Sultanpur and Najafgarh Jheels - by Peter Jackson
When I moved to Delhi in 1954, the birding place to visit was Najafgarh, a depression at the end of the Najafgarh drain spreading across the Delhi-Haryana boundary, which we reached from Najafgarh town. The drain had been created to allow floodwaters from the river Yamuna to flow into the depression to reduce the threat to Delhi city and areas downstream. After the monsoon, with the drop in the river level the water from the Najafgarh jheel (lake) flowed back to the Yamuna. But in the 1950s the drain was partly clogged and the excess water did not dry up, leaving an extensive jheel which attracted vast numbers of birds. I took Sir Julian Huxley, a famous ecologist and ornithologist, there one day, and because we had a crippled American birder with us I drove right to the edge of the jheel. The birds must have known of my distinguished guest for we had a spectacular show with every bird imaginable in the air, on the water and around us. Sir Julian was amazed.

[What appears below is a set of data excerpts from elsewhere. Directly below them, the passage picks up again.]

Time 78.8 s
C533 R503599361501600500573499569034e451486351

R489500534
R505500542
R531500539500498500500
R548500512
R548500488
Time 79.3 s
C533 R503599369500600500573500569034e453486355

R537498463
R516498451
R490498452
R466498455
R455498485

I was absent from Delhi from 1960 to 1962, and, on my return, found that the Najafgarh jheel no longer existed. The drain had been cleared and had been linked to a series of jheels in Haryana and Punjab to drain monsoon rainwater away and stop water logging of farmland. It was then that I went further out and took the road from Gurgaon towards Farrukhnagar. It soon turned out to be derelict and broken up because of the water logging. I struggled on, despite not having four-wheel drive, and reached a low hill, just short of Sultanpur. Today, with a smooth, pucca road, you probably don't realize it is there, but at that point the road collapsed almost completely, leaving a sandy track. A new road to Farrukhnagar had been built further south and this "road" was left for bullock and camel carts. With a bit of speed to start with, I managed to surmount the hill and looked out on a large jheel, packed with birds. As I drove on there was a smaller jheel on the right before the main one.
Sultanpur had clearly become a major haven for birds now that the Najafgarh jheel had gone. I had a great time, and, for the next eight years, was there frequently. It was then a plain sheet of water, with no mounds or trees as there are today. Further on, across a railway line, was another large jheel on the right, quite good for birds, but I think that has gone now.

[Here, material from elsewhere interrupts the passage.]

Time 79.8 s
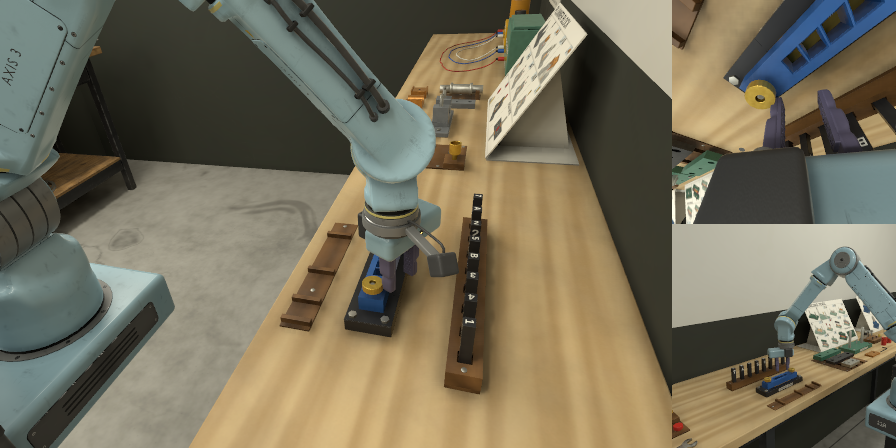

I took Peter Scott, Richard Fitter, Dillon Ripley, Salim Ali, Zafar Futehally, and some others to Sultanpur Lake in 1969. That led the following year to my approaching Prime Minister Indira Gandhi to obtain protection for the jheel. The Haryana government was enthusiastic, because the state had few attractions, and they were starting to create picnic sites at various reservoirs. Their plans rather frightened me, because they proposed the mounds and trees, along with the rest house and tourist village, presumably having in mind another Bharatpur, while, to me, Sultanpur was sacred as a natural jheel. Later I came to appreciate the mounds and trees, which surely add to the number of bird species, while Sultanpur and other villages benefited from a pucca road. I had been across the hill north of Sultanpur to have a look at the old Najafgarh jheel area, and noticed that there were trees on that side, with old nests - in fact, some cormorants were still there. I realized that the nesters could well move to trees on the Sultanpur jheel. Incidentally, when I went there with Usha Ganguli, a keen Delhi birder, we saw half a dozen Blackbuck, already extremely rare. I don't recall seeing any Nilgai around Sultanpur then, but now they are plentiful and love the mounds.